What, other than concurrency, makes ripgrep so fast?
The short answer is that much of Mike Haertel’s advice in this post is still good. The bits about literal scanning, avoiding searching line-by-line, and paying attention to your input handling are on the money.
But the stuff about Boyer-Moore is outdated. The fact that it skips some of the input sounds great until you realize that most searches contain fairly short literals, and thus, the opportunity for skipping is not great. In those cases, the reason why it is still fast is because of BM’s “skip” loop, which involves feeding the final byte of your needle to memchr, and only looking for a match whenever memchr matches.

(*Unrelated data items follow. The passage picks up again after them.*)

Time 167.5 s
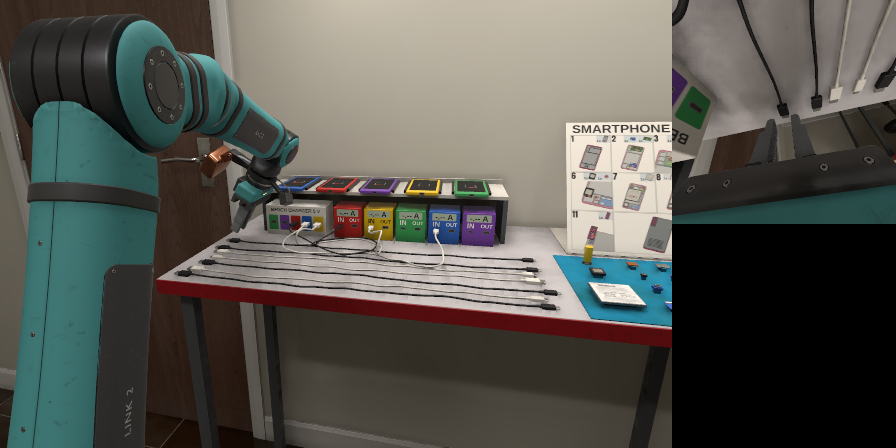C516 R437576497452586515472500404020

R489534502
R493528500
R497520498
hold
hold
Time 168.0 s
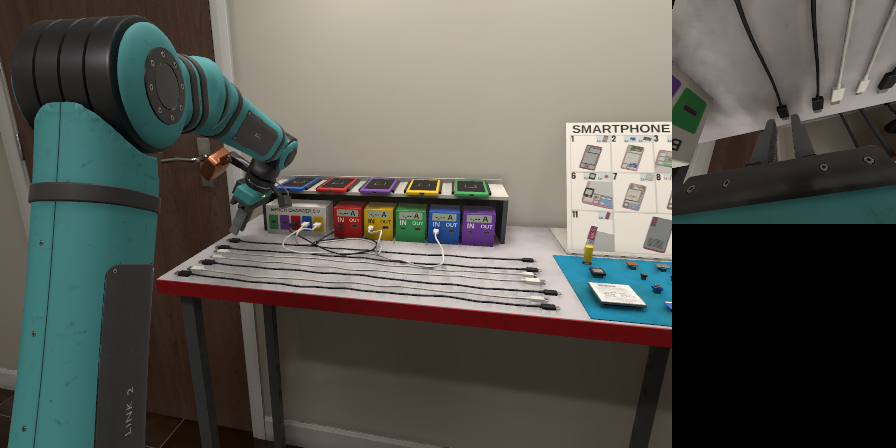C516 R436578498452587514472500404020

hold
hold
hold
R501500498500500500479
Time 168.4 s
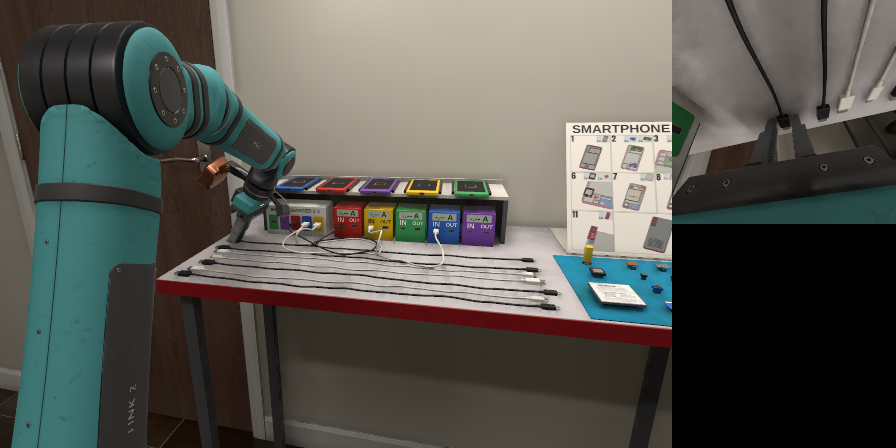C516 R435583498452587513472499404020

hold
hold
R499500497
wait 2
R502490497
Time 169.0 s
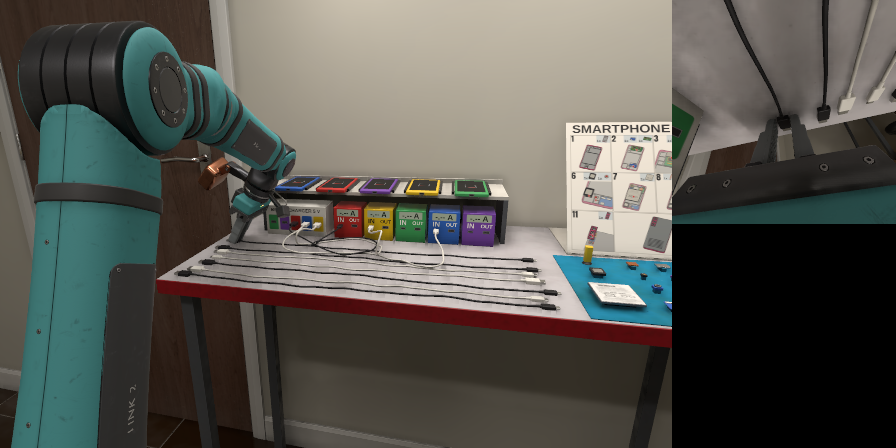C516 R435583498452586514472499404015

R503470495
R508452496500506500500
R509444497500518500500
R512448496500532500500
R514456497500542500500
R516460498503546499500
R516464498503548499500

Memchr is very fast because it will use AVX2 vector instructions on a modern machine. Glibc’s unrolled inner loop will process 128 bytes at a time (I think, ripgrep’s memchr implementation definitely will).
So the key observation here is that the more time you spend in memchr, the faster your search will be. So in ripgrep’s case, we don’t even bother with BM most of the time and instead try to make more efficient use of memchr. Instead of limiting ourselves to the last byte, we instead guess which byte in the needle will match least frequently and use that. It’s a heuristic, but a smarter one than the one used by BM. ripgrep will edge out grep on searches for short literals in part because of this optimization. (On Linux, searching a single file using a memory map is also faster than searching via traditional buffered reading.)
But there’s other stuff. Ripgrep has a much faster vectorised multi pattern matcher for a small number of literals. Works great for case insensitive searches. Its line counting is also vectorised, where as GNU grep’s is not, which can actually slow it down quite a bit.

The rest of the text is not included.